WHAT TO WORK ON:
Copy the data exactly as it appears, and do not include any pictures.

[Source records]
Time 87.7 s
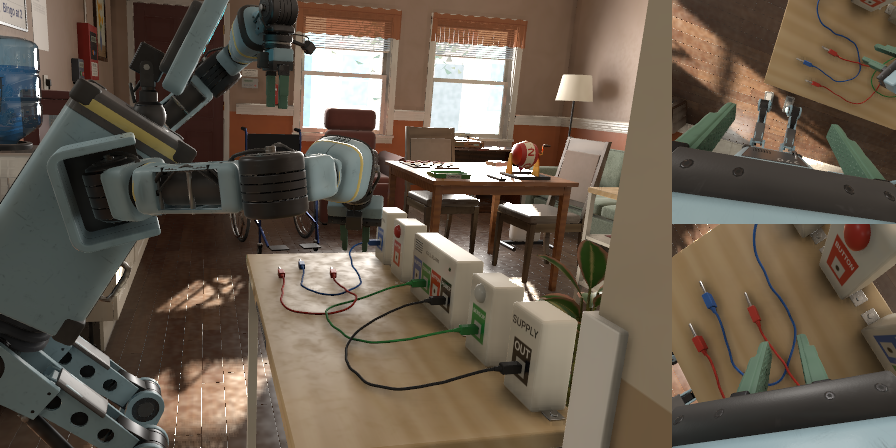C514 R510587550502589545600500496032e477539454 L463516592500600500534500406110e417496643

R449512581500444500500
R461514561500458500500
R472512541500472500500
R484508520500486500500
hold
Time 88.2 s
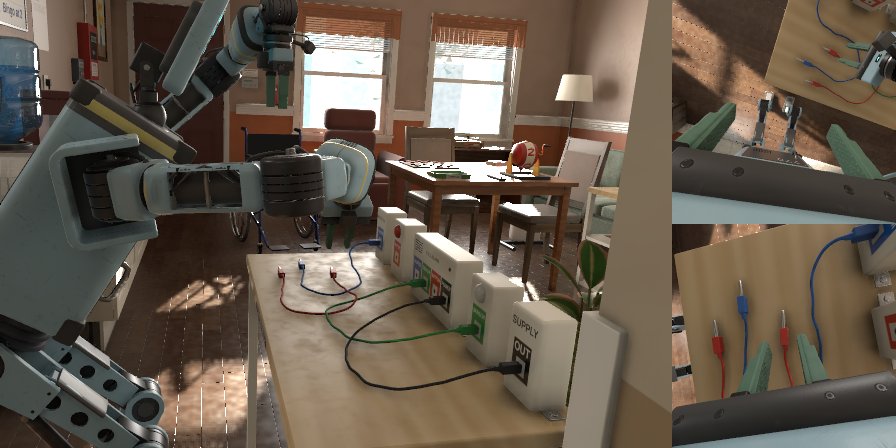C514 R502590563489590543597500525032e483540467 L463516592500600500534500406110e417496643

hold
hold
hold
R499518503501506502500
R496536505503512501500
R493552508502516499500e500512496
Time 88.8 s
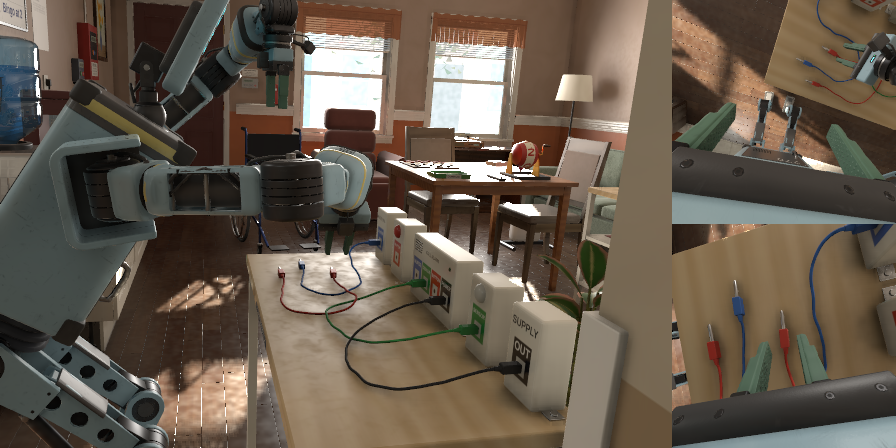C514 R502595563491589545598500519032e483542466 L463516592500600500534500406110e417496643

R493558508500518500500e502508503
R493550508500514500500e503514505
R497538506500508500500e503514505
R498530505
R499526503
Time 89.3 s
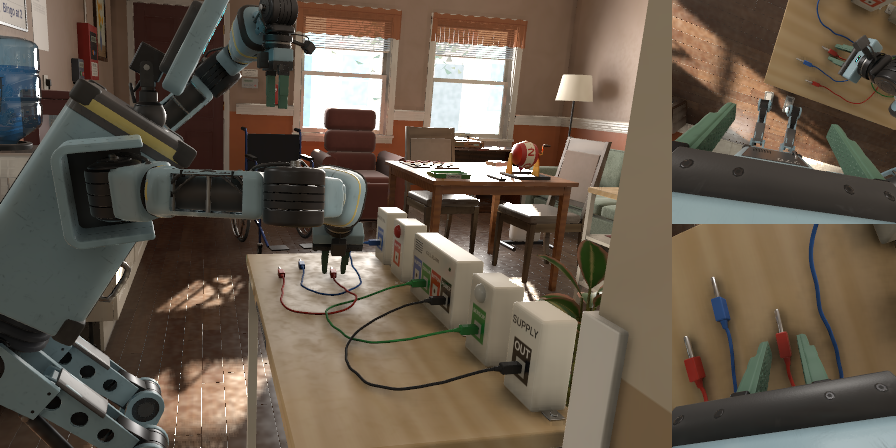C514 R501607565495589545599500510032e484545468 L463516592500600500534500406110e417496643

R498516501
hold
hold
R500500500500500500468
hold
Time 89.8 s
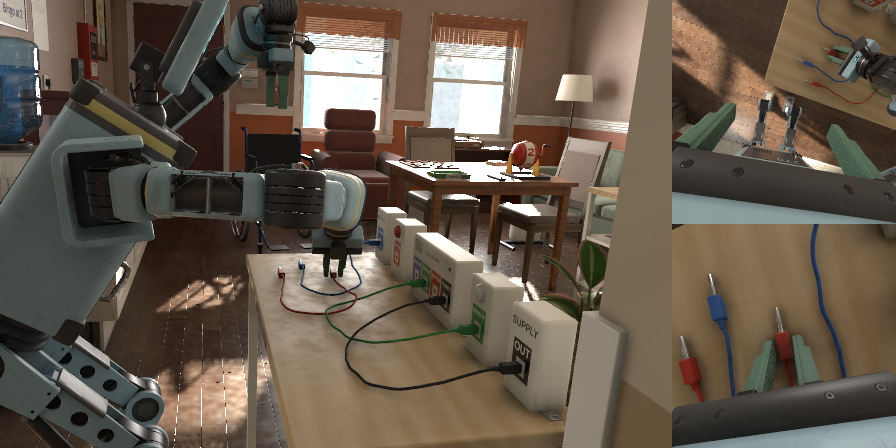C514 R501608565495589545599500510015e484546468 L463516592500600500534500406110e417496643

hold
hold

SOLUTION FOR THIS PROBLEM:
Time 87.7 s
C514 R510587550502589545600500496032e477539454 L463516592500600500534500406110e417496643

R449512581500444500500
R461514561500458500500
R472512541500472500500
R484508520500486500500
hold
Time 88.2 s
C514 R502590563489590543597500525032e483540467 L463516592500600500534500406110e417496643

hold
hold
hold
R499518503501506502500
R496536505503512501500
R493552508502516499500e500512496
Time 88.8 s
C514 R502595563491589545598500519032e483542466 L463516592500600500534500406110e417496643

R493558508500518500500e502508503
R493550508500514500500e503514505
R497538506500508500500e503514505
R498530505
R499526503
Time 89.3 s
C514 R501607565495589545599500510032e484545468 L463516592500600500534500406110e417496643

R498516501
hold
hold
R500500500500500500468
hold
Time 89.8 s
C514 R501608565495589545599500510015e484546468 L463516592500600500534500406110e417496643

hold
hold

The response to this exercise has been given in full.